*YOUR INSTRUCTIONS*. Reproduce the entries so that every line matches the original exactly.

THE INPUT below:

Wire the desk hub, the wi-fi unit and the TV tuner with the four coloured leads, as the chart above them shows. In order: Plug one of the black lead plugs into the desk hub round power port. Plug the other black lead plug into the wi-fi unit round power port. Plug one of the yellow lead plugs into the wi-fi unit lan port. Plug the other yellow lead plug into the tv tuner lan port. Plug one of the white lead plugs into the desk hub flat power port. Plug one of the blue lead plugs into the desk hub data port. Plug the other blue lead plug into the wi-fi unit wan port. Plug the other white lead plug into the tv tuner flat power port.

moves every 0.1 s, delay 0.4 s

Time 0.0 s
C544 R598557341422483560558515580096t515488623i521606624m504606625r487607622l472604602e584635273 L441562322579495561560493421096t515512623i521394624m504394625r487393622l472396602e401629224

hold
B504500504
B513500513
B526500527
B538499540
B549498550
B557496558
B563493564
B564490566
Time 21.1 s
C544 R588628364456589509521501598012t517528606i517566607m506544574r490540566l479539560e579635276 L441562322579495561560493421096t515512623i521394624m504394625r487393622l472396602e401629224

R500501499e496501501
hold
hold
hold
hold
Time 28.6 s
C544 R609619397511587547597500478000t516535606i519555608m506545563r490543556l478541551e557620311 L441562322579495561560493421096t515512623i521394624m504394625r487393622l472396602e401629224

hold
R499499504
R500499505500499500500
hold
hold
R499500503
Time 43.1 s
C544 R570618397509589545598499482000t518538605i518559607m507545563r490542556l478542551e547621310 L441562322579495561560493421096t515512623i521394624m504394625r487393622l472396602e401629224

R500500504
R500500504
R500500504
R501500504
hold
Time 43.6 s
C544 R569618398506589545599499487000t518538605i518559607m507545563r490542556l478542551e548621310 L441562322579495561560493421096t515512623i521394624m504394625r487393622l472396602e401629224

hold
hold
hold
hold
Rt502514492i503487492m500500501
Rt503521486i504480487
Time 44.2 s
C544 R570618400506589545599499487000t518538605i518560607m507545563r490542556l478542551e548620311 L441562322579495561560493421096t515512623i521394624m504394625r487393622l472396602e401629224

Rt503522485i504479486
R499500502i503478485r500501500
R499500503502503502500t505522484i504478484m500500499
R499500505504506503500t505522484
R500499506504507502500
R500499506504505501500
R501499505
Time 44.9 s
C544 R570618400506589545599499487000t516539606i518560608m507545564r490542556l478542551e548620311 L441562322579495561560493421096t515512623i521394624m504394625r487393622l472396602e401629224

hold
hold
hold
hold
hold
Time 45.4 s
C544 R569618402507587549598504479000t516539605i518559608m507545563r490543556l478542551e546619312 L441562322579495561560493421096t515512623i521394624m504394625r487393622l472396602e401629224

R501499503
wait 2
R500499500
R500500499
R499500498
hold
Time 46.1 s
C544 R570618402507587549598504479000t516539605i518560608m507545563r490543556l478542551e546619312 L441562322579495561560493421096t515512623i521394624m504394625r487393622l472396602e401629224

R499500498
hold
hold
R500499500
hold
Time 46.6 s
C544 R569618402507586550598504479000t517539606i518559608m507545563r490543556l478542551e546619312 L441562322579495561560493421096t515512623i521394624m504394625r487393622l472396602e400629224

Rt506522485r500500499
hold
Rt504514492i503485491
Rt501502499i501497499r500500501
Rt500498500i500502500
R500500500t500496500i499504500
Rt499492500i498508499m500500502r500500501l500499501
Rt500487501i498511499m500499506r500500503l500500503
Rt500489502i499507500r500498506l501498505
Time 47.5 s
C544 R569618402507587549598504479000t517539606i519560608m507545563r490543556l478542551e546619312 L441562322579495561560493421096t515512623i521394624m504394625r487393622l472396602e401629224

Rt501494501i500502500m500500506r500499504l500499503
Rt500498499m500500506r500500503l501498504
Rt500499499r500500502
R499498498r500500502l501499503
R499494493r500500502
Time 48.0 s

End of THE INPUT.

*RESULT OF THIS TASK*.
Wire the desk hub, the wi-fi unit and the TV tuner with the four coloured leads, as the chart above them shows. In order: Plug one of the black lead plugs into the desk hub round power port. Plug the other black lead plug into the wi-fi unit round power port. Plug one of the yellow lead plugs into the wi-fi unit lan port. Plug the other yellow lead plug into the tv tuner lan port. Plug one of the white lead plugs into the desk hub flat power port. Plug one of the blue lead plugs into the desk hub data port. Plug the other blue lead plug into the wi-fi unit wan port. Plug the other white lead plug into the tv tuner flat power port.

moves every 0.1 s, delay 0.4 s

Time 0.0 s
C544 R598557341422483560558515580096t515488623i521606624m504606625r487607622l472604602e584635273 L441562322579495561560493421096t515512623i521394624m504394625r487393622l472396602e401629224

hold
B504500504
B513500513
B526500527
B538499540
B549498550
B557496558
B563493564
B564490566
Time 21.1 s
C544 R588628364456589509521501598012t517528606i517566607m506544574r490540566l479539560e579635276 L441562322579495561560493421096t515512623i521394624m504394625r487393622l472396602e401629224

R500501499e496501501
hold
hold
hold
hold
Time 28.6 s
C544 R609619397511587547597500478000t516535606i519555608m506545563r490543556l478541551e557620311 L441562322579495561560493421096t515512623i521394624m504394625r487393622l472396602e401629224

hold
R499499504
R500499505500499500500
hold
hold
R499500503
Time 43.1 s
C544 R570618397509589545598499482000t518538605i518559607m507545563r490542556l478542551e547621310 L441562322579495561560493421096t515512623i521394624m504394625r487393622l472396602e401629224

R500500504
R500500504
R500500504
R501500504
hold
Time 43.6 s
C544 R569618398506589545599499487000t518538605i518559607m507545563r490542556l478542551e548621310 L441562322579495561560493421096t515512623i521394624m504394625r487393622l472396602e401629224

hold
hold
hold
hold
Rt502514492i503487492m500500501
Rt503521486i504480487
Time 44.2 s
C544 R570618400506589545599499487000t518538605i518560607m507545563r490542556l478542551e548620311 L441562322579495561560493421096t515512623i521394624m504394625r487393622l472396602e401629224

Rt503522485i504479486
R499500502i503478485r500501500
R499500503502503502500t505522484i504478484m500500499
R499500505504506503500t505522484
R500499506504507502500
R500499506504505501500
R501499505
Time 44.9 s
C544 R570618400506589545599499487000t516539606i518560608m507545564r490542556l478542551e548620311 L441562322579495561560493421096t515512623i521394624m504394625r487393622l472396602e401629224

hold
hold
hold
hold
hold
Time 45.4 s
C544 R569618402507587549598504479000t516539605i518559608m507545563r490543556l478542551e546619312 L441562322579495561560493421096t515512623i521394624m504394625r487393622l472396602e401629224

R501499503
wait 2
R500499500
R500500499
R499500498
hold
Time 46.1 s
C544 R570618402507587549598504479000t516539605i518560608m507545563r490543556l478542551e546619312 L441562322579495561560493421096t515512623i521394624m504394625r487393622l472396602e401629224

R499500498
hold
hold
R500499500
hold
Time 46.6 s
C544 R569618402507586550598504479000t517539606i518559608m507545563r490543556l478542551e546619312 L441562322579495561560493421096t515512623i521394624m504394625r487393622l472396602e400629224

Rt506522485r500500499
hold
Rt504514492i503485491
Rt501502499i501497499r500500501
Rt500498500i500502500
R500500500t500496500i499504500
Rt499492500i498508499m500500502r500500501l500499501
Rt500487501i498511499m500499506r500500503l500500503
Rt500489502i499507500r500498506l501498505
Time 47.5 s
C544 R569618402507587549598504479000t517539606i519560608m507545563r490543556l478542551e546619312 L441562322579495561560493421096t515512623i521394624m504394625r487393622l472396602e401629224

Rt501494501i500502500m500500506r500499504l500499503
Rt500498499m500500506r500500503l501498504
Rt500499499r500500502
R499498498r500500502l501499503
R499494493r500500502
Time 48.0 s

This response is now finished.